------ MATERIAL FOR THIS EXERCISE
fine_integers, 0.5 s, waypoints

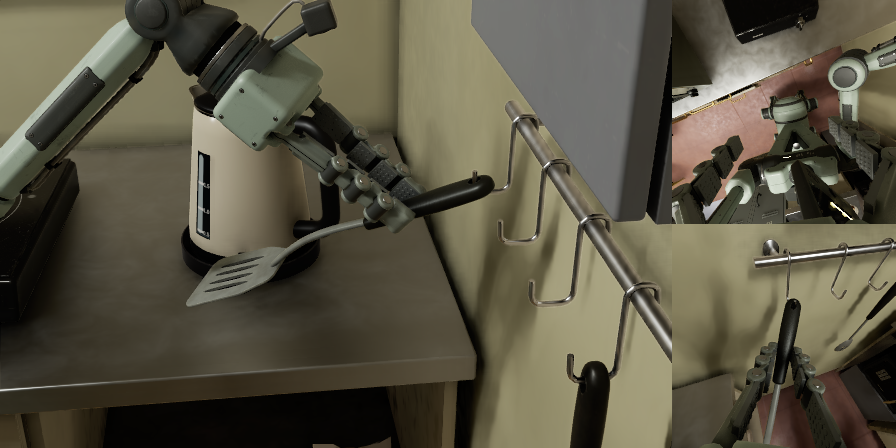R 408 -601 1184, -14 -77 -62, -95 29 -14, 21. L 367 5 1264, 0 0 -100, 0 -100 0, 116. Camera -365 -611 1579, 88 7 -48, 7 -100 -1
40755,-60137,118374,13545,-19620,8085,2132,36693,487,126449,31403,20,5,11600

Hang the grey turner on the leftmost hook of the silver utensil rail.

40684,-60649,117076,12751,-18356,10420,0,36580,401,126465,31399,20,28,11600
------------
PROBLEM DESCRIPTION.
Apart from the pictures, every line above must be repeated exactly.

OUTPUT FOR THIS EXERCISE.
fine_integers, 0.5 s, waypoints

R 408 -601 1184, -14 -77 -62, -95 29 -14, 21. L 367 5 1264, 0 0 -100, 0 -100 0, 116. Camera -365 -611 1579, 88 7 -48, 7 -100 -1
40755,-60137,118374,13545,-19620,8085,2132,36693,487,126449,31403,20,5,11600

Hang the grey turner on the leftmost hook of the silver utensil rail.

40684,-60649,117076,12751,-18356,10420,0,36580,401,126465,31399,20,28,11600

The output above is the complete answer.